Pochi lo sanno, ma "La solitudine dei numeri decimali" non è il secondo romanzo di Paolo Giordano.
Come il romanzo originale, a cui il titolo fu cambiato dall'editore (Mondadori, ndr) dal titolo originale scelto da Paolo Giordano per il libro (Dentro e fuori dall'acqua), anche io ho deciso di cambiare il titolo al romanzo dei numeri dell'ISTAT e tanto acclamati dal Governo attuale e tutta la stampa (non)indipendente, a parte un giornale.
Il Sole 24ore ed un suo autore. Luca Ricolfi.
Luca descrive con grande chiarezza come stanno realmente le cose in relazione a questa "ripresina" italiana.
I decimali ci sommergono.
Sigonri e signori ecco lo show dei decimali: "
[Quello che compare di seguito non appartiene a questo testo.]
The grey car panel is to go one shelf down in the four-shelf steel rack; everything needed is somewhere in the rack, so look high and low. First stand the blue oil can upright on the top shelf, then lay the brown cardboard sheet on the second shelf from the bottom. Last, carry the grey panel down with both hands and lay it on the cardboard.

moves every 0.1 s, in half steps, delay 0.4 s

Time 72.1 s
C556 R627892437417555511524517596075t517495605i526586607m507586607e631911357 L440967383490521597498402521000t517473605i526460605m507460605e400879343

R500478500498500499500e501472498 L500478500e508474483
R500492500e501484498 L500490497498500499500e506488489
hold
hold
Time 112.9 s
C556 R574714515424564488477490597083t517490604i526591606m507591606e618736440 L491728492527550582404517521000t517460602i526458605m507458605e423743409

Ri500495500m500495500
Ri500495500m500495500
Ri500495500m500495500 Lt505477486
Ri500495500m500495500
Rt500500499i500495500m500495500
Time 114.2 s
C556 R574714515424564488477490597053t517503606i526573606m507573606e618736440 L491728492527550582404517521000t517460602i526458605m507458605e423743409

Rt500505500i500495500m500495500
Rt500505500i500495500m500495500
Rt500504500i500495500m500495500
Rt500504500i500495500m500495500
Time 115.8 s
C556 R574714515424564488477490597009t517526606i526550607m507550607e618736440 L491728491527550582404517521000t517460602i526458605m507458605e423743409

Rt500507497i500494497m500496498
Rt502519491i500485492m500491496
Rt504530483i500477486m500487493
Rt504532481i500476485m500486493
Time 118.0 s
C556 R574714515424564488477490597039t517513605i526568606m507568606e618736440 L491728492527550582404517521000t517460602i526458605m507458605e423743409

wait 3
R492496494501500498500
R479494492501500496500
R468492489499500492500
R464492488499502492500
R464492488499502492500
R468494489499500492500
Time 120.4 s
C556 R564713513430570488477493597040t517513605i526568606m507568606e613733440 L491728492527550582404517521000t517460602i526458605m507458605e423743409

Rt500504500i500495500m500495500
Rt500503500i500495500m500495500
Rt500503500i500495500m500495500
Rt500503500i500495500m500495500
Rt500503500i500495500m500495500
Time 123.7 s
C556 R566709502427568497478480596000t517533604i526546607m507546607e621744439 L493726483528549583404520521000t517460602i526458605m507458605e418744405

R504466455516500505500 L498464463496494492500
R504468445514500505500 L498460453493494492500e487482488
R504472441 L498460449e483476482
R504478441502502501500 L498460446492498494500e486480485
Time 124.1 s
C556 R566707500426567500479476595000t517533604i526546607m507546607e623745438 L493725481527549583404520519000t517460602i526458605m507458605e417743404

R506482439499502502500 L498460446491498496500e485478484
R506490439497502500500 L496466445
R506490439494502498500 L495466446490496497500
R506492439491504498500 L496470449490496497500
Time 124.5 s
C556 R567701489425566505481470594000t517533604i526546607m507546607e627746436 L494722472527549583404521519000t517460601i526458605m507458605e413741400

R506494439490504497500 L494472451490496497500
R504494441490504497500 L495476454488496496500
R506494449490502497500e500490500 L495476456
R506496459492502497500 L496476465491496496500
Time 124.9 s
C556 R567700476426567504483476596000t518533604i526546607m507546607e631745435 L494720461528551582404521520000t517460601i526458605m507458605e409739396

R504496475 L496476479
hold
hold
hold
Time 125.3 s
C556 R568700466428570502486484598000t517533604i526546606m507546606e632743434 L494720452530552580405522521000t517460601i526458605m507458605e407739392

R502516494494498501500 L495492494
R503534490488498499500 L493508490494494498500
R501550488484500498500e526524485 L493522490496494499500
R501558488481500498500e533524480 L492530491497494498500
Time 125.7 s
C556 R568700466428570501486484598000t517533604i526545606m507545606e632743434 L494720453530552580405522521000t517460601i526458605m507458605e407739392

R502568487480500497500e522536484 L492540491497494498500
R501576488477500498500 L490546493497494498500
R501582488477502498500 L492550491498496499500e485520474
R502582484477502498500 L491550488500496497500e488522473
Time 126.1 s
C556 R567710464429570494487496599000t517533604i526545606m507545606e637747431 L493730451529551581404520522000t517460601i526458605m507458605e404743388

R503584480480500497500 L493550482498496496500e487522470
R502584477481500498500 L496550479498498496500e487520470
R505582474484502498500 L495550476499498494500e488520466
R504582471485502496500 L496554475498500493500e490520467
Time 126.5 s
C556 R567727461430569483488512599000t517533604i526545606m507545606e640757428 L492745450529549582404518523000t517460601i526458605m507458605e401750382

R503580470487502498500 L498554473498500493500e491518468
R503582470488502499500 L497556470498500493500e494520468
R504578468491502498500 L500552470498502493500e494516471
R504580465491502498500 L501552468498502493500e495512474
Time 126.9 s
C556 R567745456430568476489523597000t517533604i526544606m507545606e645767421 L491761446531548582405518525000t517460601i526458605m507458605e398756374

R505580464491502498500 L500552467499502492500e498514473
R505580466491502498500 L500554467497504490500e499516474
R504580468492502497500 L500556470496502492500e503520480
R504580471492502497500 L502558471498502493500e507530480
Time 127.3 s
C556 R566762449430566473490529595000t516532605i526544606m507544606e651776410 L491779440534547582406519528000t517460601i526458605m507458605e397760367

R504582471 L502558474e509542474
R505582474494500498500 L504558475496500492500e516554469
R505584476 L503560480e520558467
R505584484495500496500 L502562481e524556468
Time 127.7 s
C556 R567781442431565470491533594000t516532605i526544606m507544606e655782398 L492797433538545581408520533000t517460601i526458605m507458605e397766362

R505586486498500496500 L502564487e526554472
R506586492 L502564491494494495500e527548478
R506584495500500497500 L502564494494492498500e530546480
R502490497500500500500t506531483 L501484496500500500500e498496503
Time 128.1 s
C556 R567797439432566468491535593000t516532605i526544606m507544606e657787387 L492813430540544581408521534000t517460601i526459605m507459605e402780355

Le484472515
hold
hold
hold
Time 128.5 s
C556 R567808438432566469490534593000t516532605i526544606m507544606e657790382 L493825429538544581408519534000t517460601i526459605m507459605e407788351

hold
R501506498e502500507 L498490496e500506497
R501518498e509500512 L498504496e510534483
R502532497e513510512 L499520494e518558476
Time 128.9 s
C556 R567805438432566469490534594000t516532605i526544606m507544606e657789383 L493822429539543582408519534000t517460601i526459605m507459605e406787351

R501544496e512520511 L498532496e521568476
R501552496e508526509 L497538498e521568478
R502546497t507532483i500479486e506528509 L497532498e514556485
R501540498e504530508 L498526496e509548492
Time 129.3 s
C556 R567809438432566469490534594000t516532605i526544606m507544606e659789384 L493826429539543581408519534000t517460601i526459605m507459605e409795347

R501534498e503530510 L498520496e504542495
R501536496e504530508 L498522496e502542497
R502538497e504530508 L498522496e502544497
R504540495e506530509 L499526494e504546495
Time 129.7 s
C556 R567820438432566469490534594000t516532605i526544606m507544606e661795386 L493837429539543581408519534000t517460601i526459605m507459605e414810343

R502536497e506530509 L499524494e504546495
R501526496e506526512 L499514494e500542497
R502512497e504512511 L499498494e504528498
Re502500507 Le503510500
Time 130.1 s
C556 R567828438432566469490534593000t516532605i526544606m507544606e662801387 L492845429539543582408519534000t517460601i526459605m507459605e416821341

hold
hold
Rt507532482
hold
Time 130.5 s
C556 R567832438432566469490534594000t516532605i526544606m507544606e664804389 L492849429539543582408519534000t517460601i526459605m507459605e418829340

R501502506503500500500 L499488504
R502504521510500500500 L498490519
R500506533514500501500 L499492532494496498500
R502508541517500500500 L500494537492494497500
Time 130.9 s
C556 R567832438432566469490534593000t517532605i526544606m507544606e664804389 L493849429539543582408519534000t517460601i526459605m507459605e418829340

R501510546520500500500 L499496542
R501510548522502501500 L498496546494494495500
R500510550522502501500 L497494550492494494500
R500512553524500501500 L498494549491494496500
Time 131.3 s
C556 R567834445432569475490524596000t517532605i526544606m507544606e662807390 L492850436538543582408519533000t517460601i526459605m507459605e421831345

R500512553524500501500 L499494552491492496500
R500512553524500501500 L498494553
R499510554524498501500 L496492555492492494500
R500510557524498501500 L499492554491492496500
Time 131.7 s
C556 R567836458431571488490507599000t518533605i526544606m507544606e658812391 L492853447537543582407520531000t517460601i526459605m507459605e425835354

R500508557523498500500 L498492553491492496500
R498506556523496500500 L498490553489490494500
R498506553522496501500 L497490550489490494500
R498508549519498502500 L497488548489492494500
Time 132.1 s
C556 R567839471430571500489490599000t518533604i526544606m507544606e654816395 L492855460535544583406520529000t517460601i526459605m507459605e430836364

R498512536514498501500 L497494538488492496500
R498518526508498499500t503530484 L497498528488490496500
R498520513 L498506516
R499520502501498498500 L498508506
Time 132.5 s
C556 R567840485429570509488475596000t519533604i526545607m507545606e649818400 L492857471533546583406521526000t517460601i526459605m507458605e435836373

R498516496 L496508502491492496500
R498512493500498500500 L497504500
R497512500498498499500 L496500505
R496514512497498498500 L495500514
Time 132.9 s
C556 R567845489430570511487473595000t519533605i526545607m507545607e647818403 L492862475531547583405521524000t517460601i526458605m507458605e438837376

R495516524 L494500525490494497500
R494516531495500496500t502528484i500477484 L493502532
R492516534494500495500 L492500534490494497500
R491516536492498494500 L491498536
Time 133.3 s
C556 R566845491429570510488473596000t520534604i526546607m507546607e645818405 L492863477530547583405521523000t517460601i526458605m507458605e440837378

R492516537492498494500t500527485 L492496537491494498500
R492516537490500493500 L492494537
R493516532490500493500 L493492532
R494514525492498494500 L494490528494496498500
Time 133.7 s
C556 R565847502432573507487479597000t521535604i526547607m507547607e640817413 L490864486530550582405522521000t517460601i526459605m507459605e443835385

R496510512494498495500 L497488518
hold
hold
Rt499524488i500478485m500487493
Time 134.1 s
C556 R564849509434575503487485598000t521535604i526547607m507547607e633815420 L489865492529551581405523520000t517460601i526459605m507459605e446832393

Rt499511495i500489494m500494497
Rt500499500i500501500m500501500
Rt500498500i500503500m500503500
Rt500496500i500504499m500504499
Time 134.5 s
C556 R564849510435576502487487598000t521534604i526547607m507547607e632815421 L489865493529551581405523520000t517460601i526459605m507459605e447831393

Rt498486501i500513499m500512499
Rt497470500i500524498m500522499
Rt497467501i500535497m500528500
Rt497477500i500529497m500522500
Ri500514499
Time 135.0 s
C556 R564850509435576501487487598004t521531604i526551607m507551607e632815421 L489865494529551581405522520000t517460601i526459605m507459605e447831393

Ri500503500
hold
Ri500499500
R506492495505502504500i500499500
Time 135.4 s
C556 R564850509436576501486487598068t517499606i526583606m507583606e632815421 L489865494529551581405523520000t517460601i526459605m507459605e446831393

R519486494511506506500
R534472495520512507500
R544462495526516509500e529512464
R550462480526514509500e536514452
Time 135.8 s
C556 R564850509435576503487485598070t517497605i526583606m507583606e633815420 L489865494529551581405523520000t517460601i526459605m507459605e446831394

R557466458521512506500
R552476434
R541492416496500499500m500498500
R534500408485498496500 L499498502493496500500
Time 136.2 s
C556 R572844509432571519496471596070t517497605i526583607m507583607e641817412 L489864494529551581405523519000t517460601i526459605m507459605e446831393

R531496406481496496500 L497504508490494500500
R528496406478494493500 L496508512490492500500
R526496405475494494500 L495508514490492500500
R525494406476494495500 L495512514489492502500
Il Pil nel 2015 potrebbe crescere dello 0,9% anziché dello 0,6% o dello 0,7% precedentemente previsti. E nel 2016 potrebbe segnare un +1,5% anziché +1,4% come si pensava fino a ieri. L’indebitamento netto del 2016 potrebbe risultare del 2,3% anziché del 2,2% programmato dal Governo. Però se l’Europa si decidesse a darci il via libera, potremmo indebitarci di uno 0,2% in più. Il tasso di occupazione a settembre è diminuito dello 0,1% rispetto al mese precedente. E così si potrebbe continuare per qualche pagina"
Ad ogni decimale in più o in meno, invariabilmente, si accompagnano le consuete diagnosi di segno opposto sulle prospettive dell’Italia. Per il governo, ogni decimale in più o in meno è l’ennesimo segno che «finalmente» le cose stanno cambiando.
In questo balletto degli zero-virgola, Insomma, mi spiace metterla in modo così crudo, ma qui stiamo parlando di “quisquilie e pinzillacchere”, per dirla con Totò. Quando si parla di cambiamenti la cui ampiezza è prossima a quella dell’errore statistico o dell’errore di previsione, bisogna rendersi conto che la discussione può essere utilissima per capire in che direzione si sta andando, ma resta sostanzialmente muta per quel che riguarda la sostanza del problema, che è quello di misurare la distanza da una piena guarigione.
Il tasso di occupazione.
Perché è sull’occupazione, prima ancora che sulla produttività che l’Italia è più indietro rispetto alle altre economie avanzate.
Da quando è stata introdotto il vantaggio fiscale per chi assume "Jobs Act" ad oggi, l’occupazione è cresciuta di appena 185 mila unità e, sorprendentemente, la quota di lavoratori a tempo determinato (i famosi “precari”) non è diminuita ma è addirittura aumentata.
La quota dei precari non solo è un po’ maggiore ripsetto al 2104, ma è tornata a un soffio dal suo massimo storico (14,2%), toccato durante il governo Monti.
Perché quisquilie e pinzillacchere?
185 mila posti di lavoro sono un risultato comunque apprezzabile? Vediamolo in termini di costi e benefici.
Costi - Circa 12 miliardi, spalmati in 3 anni, per i soli assunti nel 2015.
Benefici - 185 mila assunzioni nel 2015 contro 159 mila nel 2014.
La differenza è trascurabile. Siamo nell'ordine di qualche decimale. Se poi si considera che nel 2014 l’economia andava decisamente peggio che nel 2015.
Se fossi il ministro del lavoro sarei piuttosto preoccupato…
Ottimismo privo di senso
I posti di lavoro che ci mancano sono circa 7 milioni.
Un milione perché tanti ne abbiamo persi durante la crisi del 2007-2014, e altri 6 milioni perché questa, già prima della crisi, era la nostra distanza rispetto ai paesi Ocse.
Ecco perché, quando vedo l'invasione giornalistica che dichiara i primi 20 mesi del governo Renzi un grande risultato, e le solite tabelle con uno zerovirgola in più, o un aumento di qualche decina di migliaia di posti nel numero di occupati, penso che siamo vittime delle calcolatrici scientifiche.
Con questi zerovirgola, incrociando le dita che non si abbatta una nuova crisi, e utilizzando la calcolatrice scientifica con parecchi zerovirgola, saremo un paese in linea fra circa 30 anni, quando Renzi avrà superato i 71.
Che poi è un numero non tanto piacevole nella cabala napoletana.